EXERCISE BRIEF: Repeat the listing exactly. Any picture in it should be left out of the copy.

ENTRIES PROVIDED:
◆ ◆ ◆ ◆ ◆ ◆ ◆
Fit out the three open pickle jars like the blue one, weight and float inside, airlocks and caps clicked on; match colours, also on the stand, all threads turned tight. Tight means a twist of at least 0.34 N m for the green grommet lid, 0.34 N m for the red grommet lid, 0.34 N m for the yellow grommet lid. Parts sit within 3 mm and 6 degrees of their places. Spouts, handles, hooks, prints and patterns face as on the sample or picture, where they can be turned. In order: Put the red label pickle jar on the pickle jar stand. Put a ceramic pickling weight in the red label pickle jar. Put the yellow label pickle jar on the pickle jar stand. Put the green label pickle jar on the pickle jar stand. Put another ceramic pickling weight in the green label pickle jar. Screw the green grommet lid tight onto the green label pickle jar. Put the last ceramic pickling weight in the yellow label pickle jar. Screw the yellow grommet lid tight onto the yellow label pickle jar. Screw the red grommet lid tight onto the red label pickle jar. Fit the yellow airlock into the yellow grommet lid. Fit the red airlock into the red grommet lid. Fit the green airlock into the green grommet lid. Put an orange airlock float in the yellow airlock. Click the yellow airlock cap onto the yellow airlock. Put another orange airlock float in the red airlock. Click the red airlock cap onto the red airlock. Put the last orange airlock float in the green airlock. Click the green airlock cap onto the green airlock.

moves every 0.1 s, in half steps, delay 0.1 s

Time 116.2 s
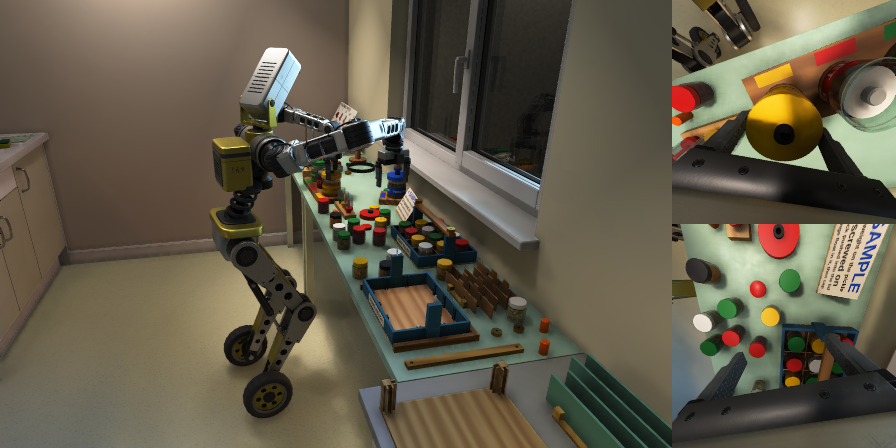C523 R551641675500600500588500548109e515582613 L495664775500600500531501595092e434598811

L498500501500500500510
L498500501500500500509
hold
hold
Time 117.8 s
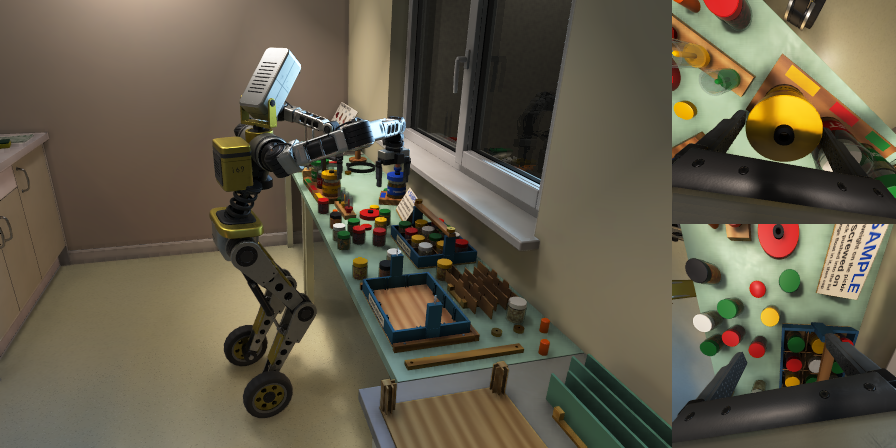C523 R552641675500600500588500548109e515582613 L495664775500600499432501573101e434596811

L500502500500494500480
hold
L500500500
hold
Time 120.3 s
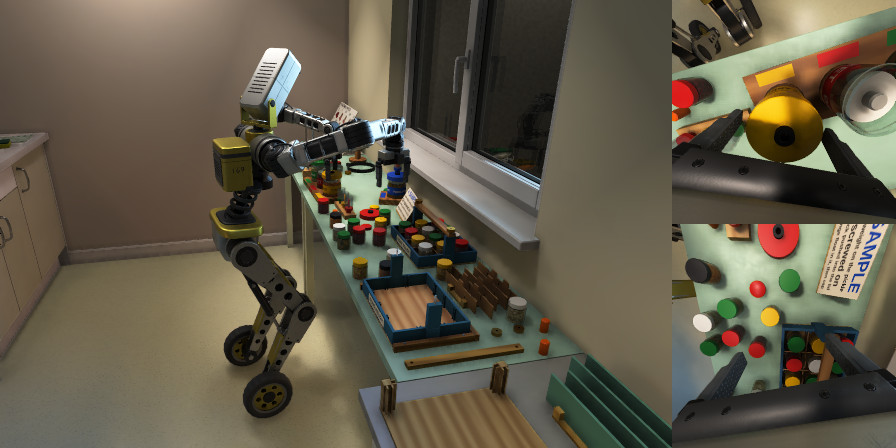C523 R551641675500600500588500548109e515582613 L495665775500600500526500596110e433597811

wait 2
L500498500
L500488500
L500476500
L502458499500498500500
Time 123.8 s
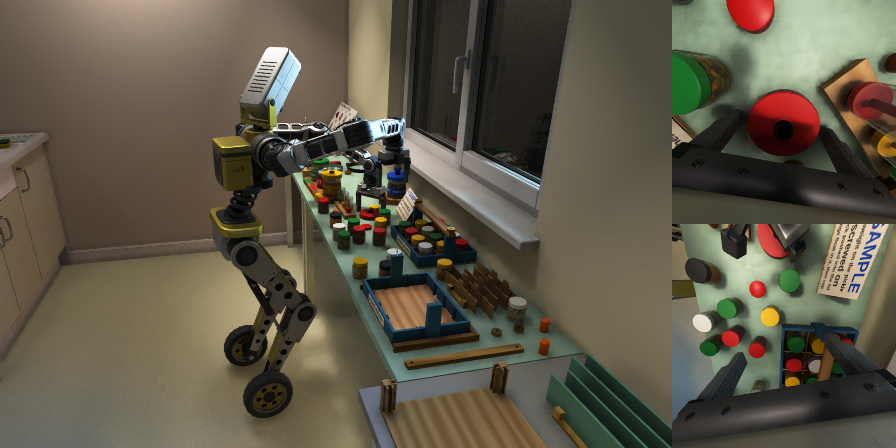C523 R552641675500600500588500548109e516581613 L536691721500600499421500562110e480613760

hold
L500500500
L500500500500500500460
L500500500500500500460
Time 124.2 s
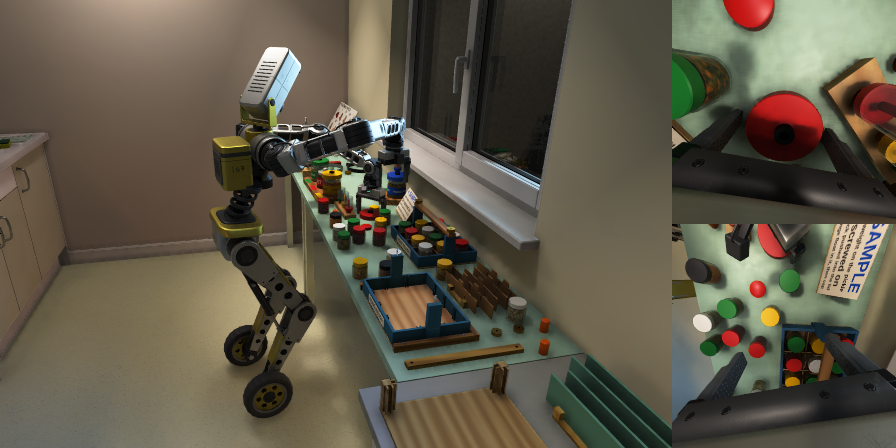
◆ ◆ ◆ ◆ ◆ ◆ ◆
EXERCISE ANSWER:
Fit out the three open pickle jars like the blue one, weight and float inside, airlocks and caps clicked on; match colours, also on the stand, all threads turned tight. Tight means a twist of at least 0.34 N m for the green grommet lid, 0.34 N m for the red grommet lid, 0.34 N m for the yellow grommet lid. Parts sit within 3 mm and 6 degrees of their places. Spouts, handles, hooks, prints and patterns face as on the sample or picture, where they can be turned. In order: Put the red label pickle jar on the pickle jar stand. Put a ceramic pickling weight in the red label pickle jar. Put the yellow label pickle jar on the pickle jar stand. Put the green label pickle jar on the pickle jar stand. Put another ceramic pickling weight in the green label pickle jar. Screw the green grommet lid tight onto the green label pickle jar. Put the last ceramic pickling weight in the yellow label pickle jar. Screw the yellow grommet lid tight onto the yellow label pickle jar. Screw the red grommet lid tight onto the red label pickle jar. Fit the yellow airlock into the yellow grommet lid. Fit the red airlock into the red grommet lid. Fit the green airlock into the green grommet lid. Put an orange airlock float in the yellow airlock. Click the yellow airlock cap onto the yellow airlock. Put another orange airlock float in the red airlock. Click the red airlock cap onto the red airlock. Put the last orange airlock float in the green airlock. Click the green airlock cap onto the green airlock.

moves every 0.1 s, in half steps, delay 0.1 s

Time 116.2 s
C523 R551641675500600500588500548109e515582613 L495664775500600500531501595092e434598811

L498500501500500500510
L498500501500500500509
hold
hold
Time 117.8 s
C523 R552641675500600500588500548109e515582613 L495664775500600499432501573101e434596811

L500502500500494500480
hold
L500500500
hold
Time 120.3 s
C523 R551641675500600500588500548109e515582613 L495665775500600500526500596110e433597811

wait 2
L500498500
L500488500
L500476500
L502458499500498500500
Time 123.8 s
C523 R552641675500600500588500548109e516581613 L536691721500600499421500562110e480613760

hold
L500500500
L500500500500500500460
L500500500500500500460
Time 124.2 s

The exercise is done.